How High Can The Retirement Age Go? Ctd

Avent dusts off the history books:

From a historical perspective the entire retirement concept it is relatively new. For most of civilisation the average person worked until they became too sick or feeble, or died. According to Dora Costa’s book on the history of retirement, in 1880's America more than three-quarters of men over 64 and half of 85-year olds still worked. When people did retire they had little wealth and often were dependent on relatives. The growth of retirement was driven by changes in the labour force (a move away from family farms and toward production and services), new social norms (which made retirement the expectation and created a critical mass of retirees), and financial incentives (income from state pensions and private pensions from employers). The introduction of state pensions was significant because it provided retirement income for everyone (including those too poor to save). This allowed elderly people to cease work and not be dependent on their families. To this day, many people rely on state benefits as their primary source of retirement income.

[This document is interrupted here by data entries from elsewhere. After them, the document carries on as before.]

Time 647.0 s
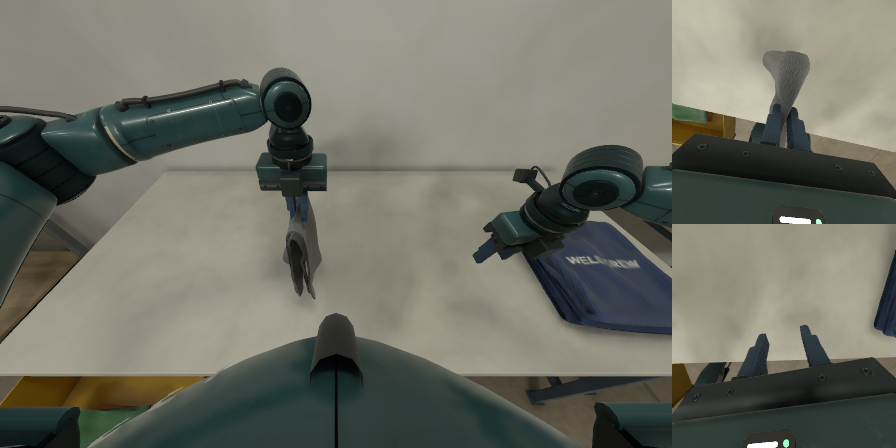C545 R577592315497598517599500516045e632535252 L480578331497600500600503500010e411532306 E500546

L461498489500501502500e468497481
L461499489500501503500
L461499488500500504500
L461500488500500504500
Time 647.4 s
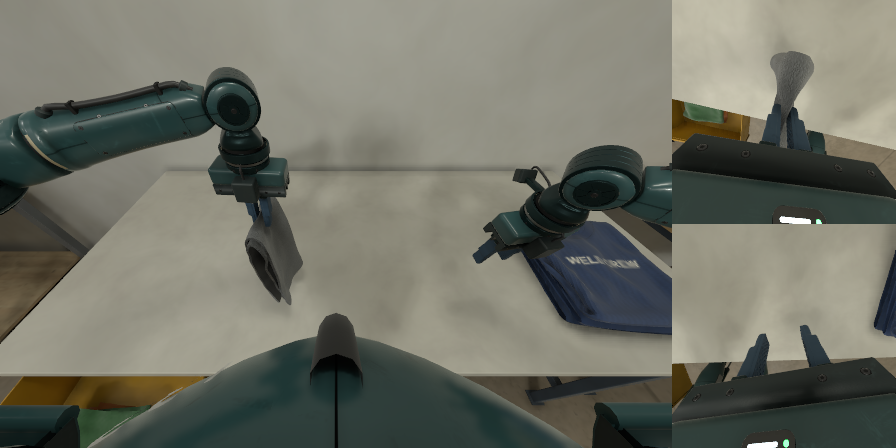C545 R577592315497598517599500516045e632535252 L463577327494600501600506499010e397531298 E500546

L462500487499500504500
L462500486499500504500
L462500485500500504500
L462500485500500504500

McArdle finds no easy solution. She is in favor of rising the retirement age. But:

I notice that it is a proposal espoused and endorsed by sedentary people who have interesting jobs as policy wonks.  Moving people off the social security rolls and onto the disability system is not a huge help. 

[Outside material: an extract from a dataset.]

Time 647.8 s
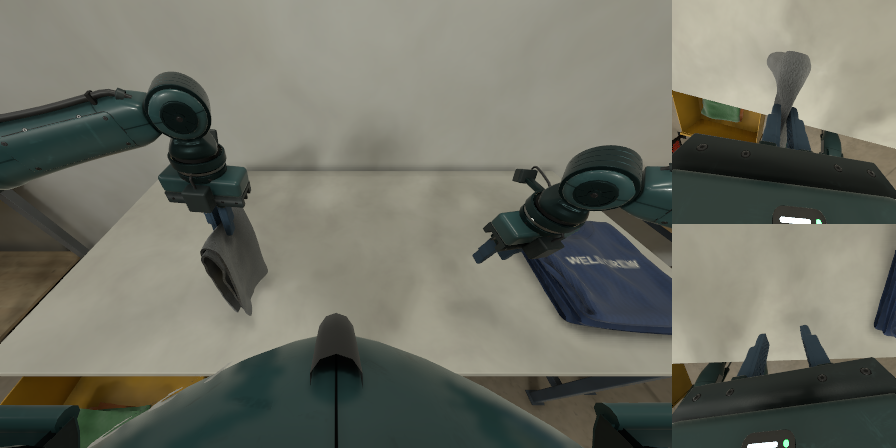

Moreover, this proposal will not do much good unless you also raise the early retirement age; seven out of ten retirees collect their benefits before age 65 (or now 66).  Keeping people in the workforce means more years of taxes to prop up the system.  Otherwise it's just a benefit cut by another name–and if you cut them far enough, you end up with the elderly on other forms of public assistance to make up the shortfall.

Fat And Class

A few weeks ago MSNBC reported on a study that found the "percentage of food shoppers who are obese is almost 10 times higher at low-cost grocery stores compared with upscale markets." Pivoting off a post by Jamelle Bouie, Mike Konczal parses:

[W]hen you hear arguments that income inequality isn't so bad because consumption inequality is less than you'd think, it's important to be skeptical about what in fact is being consumed. Sometimes it is exactly what you think it is: less quality and worse long-term health outcomes. And the long-term consequences for the health and well-being of the working poor are exactly the type of information econometric stats obscure.

“How Have You Deployed Your Own Cognitive Surplus?”

More Intelligent Life posts the above video of YouTube user Peter Oakley and muses:

YouTube is sometimes hounded for being the natural product of all of our most craven instincts. Instead of watching quality programming on television, say, we are all narcissistically posting videos of our dancing babies and puking cats in the hopes of becoming famous. Though Joel Budd at The Economist makes a convincing case for television's sustained hegemony, it's clear that something more interesting is going on here. The promise of an audience is enough to motivate most anyone to take out a camera and capture something (Anne Trubek made a similar argument for blogging and writing). People are creating work and engaging with each other. The result is that everyone becomes a producer, not just a consumer—something that Clay Shirky and Daniel Pink consider in this insightful conversation in the latest issue of Wired.